La distinzione tra la produzione e l’estrazione di valore è apparentemente ovvia. Così Luciano Gallino la presenta all’inizio del suo Finanzcapitalismo: «L’estrazione di valore è un processo affatto diverso dalla produzione di valore. Si produce valore quando si costruisce una casa o una scuola, si elabora una nuova medicina, si crea un posto di lavoro retribuito, si lancia un sistema operativo più efficiente del suo predecessore o si piantano alberi. Per contro si estrae valore quando si provoca un aumento del prezzo delle case manipolando i tassi di interesse o le condizioni del mutuo; si impone un prezzo artificiosamente alto alla nuova medicina; si aumentano i ritmi di lavoro a parità di salario; si impedisce a sistemi operativi concorrenti di affermarsi vincolando la vendita di un pc al concomitante acquisto di quel sistema, o si distrugge un bosco per farne un parcheggio»[1].

 

Non appena però si esaminano i singoli passaggi di un brano come quello appena riportato, i dubbi sorgono numerosi. Costruire una casa è sempre positivo, anche quando nessuno è in grado di comprarla, o anche quando viene edificata sulla collina panoramica? Fino a che soglia una variazione dei tassi d’interesse deriva da dinamiche mercantili, e da che punto in poi è invece una manipolazione speculativa? Se per creare un posto retribuito occorre che il lavoratore intensifichi i ritmi di lavoro, cosa è preferibile per il disoccupato? E così via. Malgrado i dubbi, una qualche distinzione tra attività che creano valore e attività che lo sottraggono e lo redistribuiscono non è evitabile. L’importante è che una tale distinzione sia resa esplicita e sorretta dalle migliori argomentazioni. In caso contrario, è probabile che i gruppi più forti e organizzati facciano surrettiziamente adottare dall’intera collettività una versione della distinzione a loro favorevole.

 

Il libro più recente di Mariana Mazzucato ruota intorno all’esigenza di chiarire chi crea valore economico nel capitalismo contemporaneo, e chi invece si limita a redistribuire, se non talvolta ad espropriare, il valore ottenuto da altri[2]. La ricerca viene introdotta dall’autrice richiamando un’altra distinzione: quella tra l’uso informativo o performativo di un messaggio.

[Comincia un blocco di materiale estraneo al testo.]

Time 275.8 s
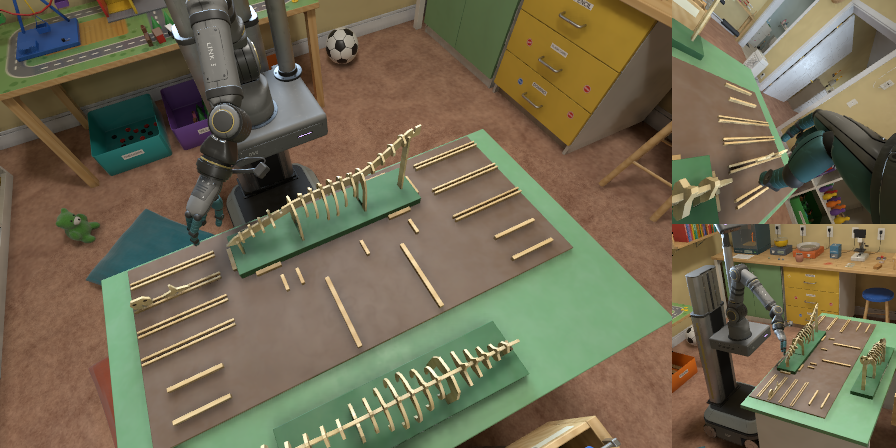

Informativo è l’avviso apposto sui pacchetti di sigarette: “Nuoce gravemente alla salute”. Se non seguo l’avviso il rischio è mio, ma posso far divergere l’azione dal messaggio. La performatività si realizza, piuttosto, quando la parola e il comportamento coincidono, ossia quando il messaggio si traduce immediatamente in una pratica sociale. Se il cartello segnala “Vietato fumare”, esprime un divieto che, se non lo rispetto, mi rende perseguibile. Ancor meglio, se il Sindaco proclama “Siete sposati”, rende con ciò stesso esecutivo il mio matrimonio. Mazzucato sostiene che i messaggi elaborati e trasmessi dalla scienza economica hanno in prevalenza un carattere performativo, puntando a modificare direttamente la realtà sociale[3]. Tra questi messaggi performativi, spicca il metodo adottato per misurare il flusso di nuova ricchezza delle nazioni: il PIL, ossia il valore totale dei beni e servizi prodotti nel sistema economico. Poiché la misurazione del PIL prende le mosse da un modo preciso con il quale valutiamo le attività economiche, essa contribuisce all’incremento di certe attività a scapito di altre[4]. Più esattamente, «la moderna nozione contabile di PIL è influenzata dalla teoria del valore sottostante che è usata per calcolarlo»[5]. Se dunque vogliamo rimettere in discussione i criteri di costruzione del PIL, che peraltro sono già cambiati più volte nel tempo, dobbiamo riesaminare la teoria del valore economico.

 

Torniamo quindi alla domanda iniziale: chi crea valore economico nel capitalismo contemporaneo? Mazzucato dedica una parte sostanziosa del libro a ripercorrere alcune tra le impostazioni teoriche storicamente più importanti. Una prima tesi risale ai fondatori dell’economia politica, gli economisti classici: per essi la creazione di valore economico è legata inestricabilmente alla produzione di nuovi beni e servizi, anziché alla circolazione di merci già prodotte. Il valore si forma lungo un processo che, combinando varie risorse, ottiene nuovi beni e servizi, mentre il valore si redistribuisce quando risorse e merci già esistenti vengono trasferite da un soggetto all’altro, e quando la loro commercializzazione comporta guadagni sproporzionati[6]. Una seconda posizione, denominata neoclassica, si afferma dalla fine del XIX secolo, mantenendosi dominante fino ad oggi: essa sostiene che è il prezzo di mercato a determinare il valore. Basta che qualcuno sia disposto a pagare per un bene o per un servizio, affinché l’attività che fornisce quella merce aggiunga valore; e basta che chi svolge quell’attività riscuota un reddito, affinché il guadagno di quel reddito sia giustificato. Dunque secondo i neoclassici ogni attività economica crea valore, purché il mercato la retribuisca; e ogni retribuzione è legittima, purché vada ad un’attività creatrice di valore. Questo approccio considera non generative di valore unicamente le attività prive di una domanda in grado di pagare, anche qualora esse soddisfino bisogni personali e sociali di decisivo rilievo; le attività del settore pubblico, che sono alimentate dalle tasse; e, infine, le attività che percepiscono un reddito «nella forma di trasferimenti, come i sussidi alle imprese o i contributi assistenziali alle famiglie»[7].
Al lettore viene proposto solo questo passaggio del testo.